30.12.2006. Die letzten Feuilletons in diesem Jahr blicken zurück, mal wehmütig, mal gehässig, mal satirisch. Nur die SZ blickt nach vorne, einen literarischen, gesellschaftlichen oder anderen Mega-Trend vermag aber auch sie nicht auszumachen. Die Welt freut sich mit Hallgrimur Helgason, dass es nicht mehr nur einen isländischen Fernsehkanal mit Ruhetag gibt. Die NZZ begleitet Dubravka Ugresic auf ihren virtuellen Museumsspaziergängen. Und die taz kritisiert Alain Badious unkritische Haltung zu Massenmord-Regimen. Die Online-Redaktionen der Zeitungen kommentieren die Hinrichtung Saddam Husseins.

Welt, 30.12.2006

Marko Martin ist für die Literarische Welt nach Island gereist, um mit dem Schriftsteller Hallgrimur Helgason über dessen neuen Roman "Rokland" zu sprechen - und über Island. "Ist es tatsächlich so schlimm, in Island zu leben, Herr Helgason? Kurzes Kraulen des Bartes, ein spöttisch-nachdenklicher Blick: 'Inzwischen nicht mehr. Zumindest Reykjavik wird jetzt hip. Außerdem gibt es ja mehrere Fernsehprogramme und nicht mehr, wie in der Vergangenheit, nur einen Kanal, der überdies jeden Donnstag Ruhetag hatte und im Sommer wochenlang in die Ferien ging. Ich scherze nicht.'"
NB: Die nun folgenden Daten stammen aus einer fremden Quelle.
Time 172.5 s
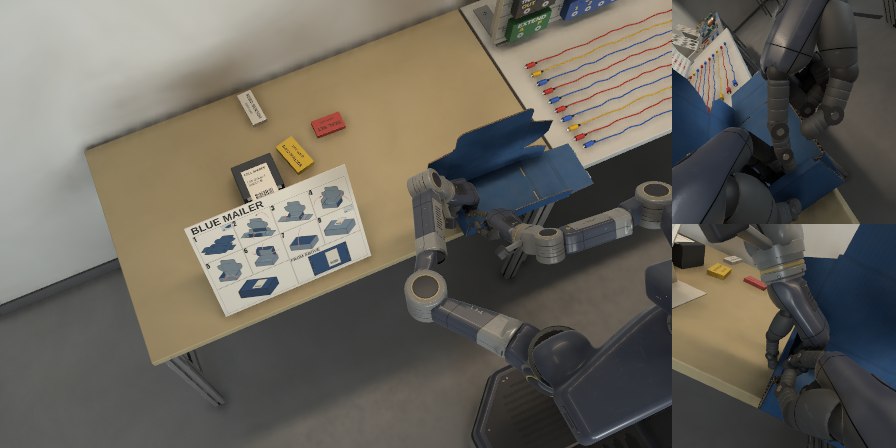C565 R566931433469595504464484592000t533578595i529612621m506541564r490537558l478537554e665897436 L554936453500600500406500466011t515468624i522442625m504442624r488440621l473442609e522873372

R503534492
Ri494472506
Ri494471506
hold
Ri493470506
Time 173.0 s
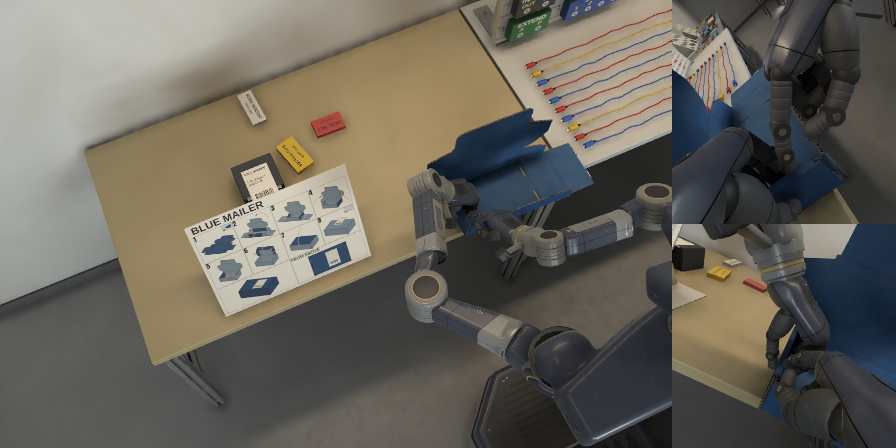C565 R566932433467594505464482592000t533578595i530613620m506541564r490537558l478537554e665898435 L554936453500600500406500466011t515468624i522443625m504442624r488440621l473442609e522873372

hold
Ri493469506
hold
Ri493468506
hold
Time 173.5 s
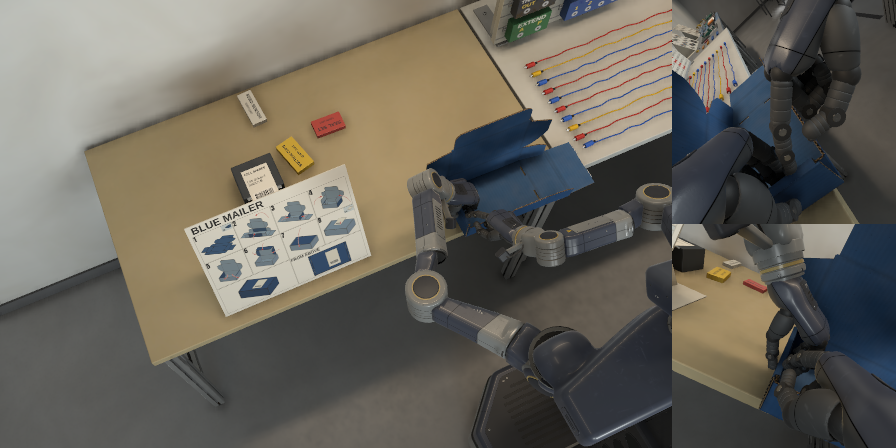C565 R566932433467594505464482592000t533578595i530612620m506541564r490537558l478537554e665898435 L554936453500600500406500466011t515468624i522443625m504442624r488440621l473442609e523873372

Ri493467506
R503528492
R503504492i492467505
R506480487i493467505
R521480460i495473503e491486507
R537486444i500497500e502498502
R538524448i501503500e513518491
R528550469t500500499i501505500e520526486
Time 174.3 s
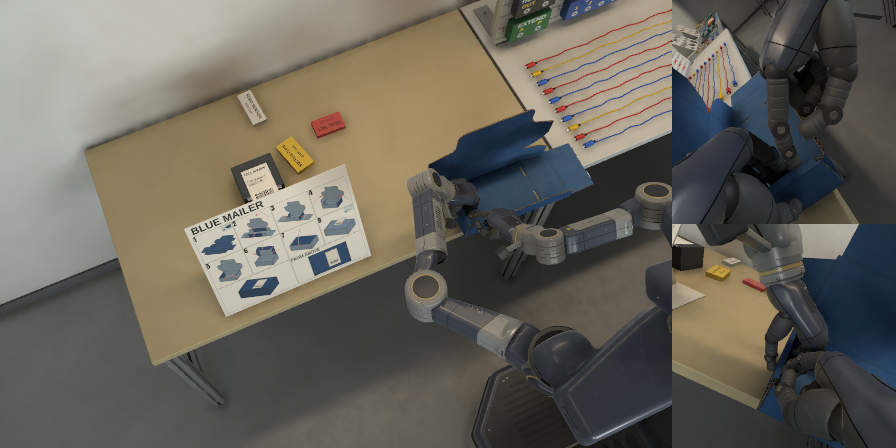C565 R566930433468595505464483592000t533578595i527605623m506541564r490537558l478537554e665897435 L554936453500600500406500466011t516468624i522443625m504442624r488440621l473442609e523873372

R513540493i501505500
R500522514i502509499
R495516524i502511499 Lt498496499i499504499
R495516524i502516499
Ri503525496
Maxim Biller trauert im Interview der alten Bundesrepublik nach, deren größter Vorzug ihre Bescheidenheit gewesen sei. "Früher hatte man in Deutschland wenigstens das Gefühl, die Deutschen sind ein sehr moralisches Volk im guten Sinne und sie handeln und denken eben nicht egozentrisch. Dieses Gefühl geht immer mehr verloren. Weg, alles weg, in jedem zweiten Satz, in jeder dritten Rede, in jedem vierten Hintern steckt inzwischen ein schwarzrotgoldenes Fähnchen." (Zitiert aus der Printausgabe, online fehlt der letzte Teil des Zitats.)

Weiteres: Anne Chaplet steuert eine Krimierzählung bei. Besprochen werden unter anderem Aka Morchiladzes Roman "Santa Esperanza" und Gedichte von Gellu Naum.

Im Feuilleton schildert DW die spektakulären Trauerfeier für James Brown: "Am Donnerstag nachmittag kehrte Brown aus Georgia ins Apollo Theatre zurück - in einem goldenen Sarg. Eine Pferdkutsche hatte ihn zuvor durch den New Yorker Stadtteil Harlem gefahren. Anhänger sagen dabei Browns Hymne 'Say it Loud - I'm Black and I'm Proud'." Im Interview bekennt sich Zubin Mehta, der das Neujahrskonzert mit den Wiener Philharmonikern dirigieren wird, zu seinem Wiener Blut. Matthias Heine stellt ein kleines, bisher nur auf Französisch erschienenes Büchlein von Jean-Philippe Toussaint über Zinedine Zidane vor. Karl Harb grübelt, wer wohl das gerade gefundene Mozart-Klavierstück abgeschrieben haben könnte (die Notation ist keine Originalhandschrift Mozarts). Thomas Schmid schreibt zum Achtzigsten des Philosophen Hermann Lübbe, Jochen Schmidt zum Achtzigsten von Maurice Bejart.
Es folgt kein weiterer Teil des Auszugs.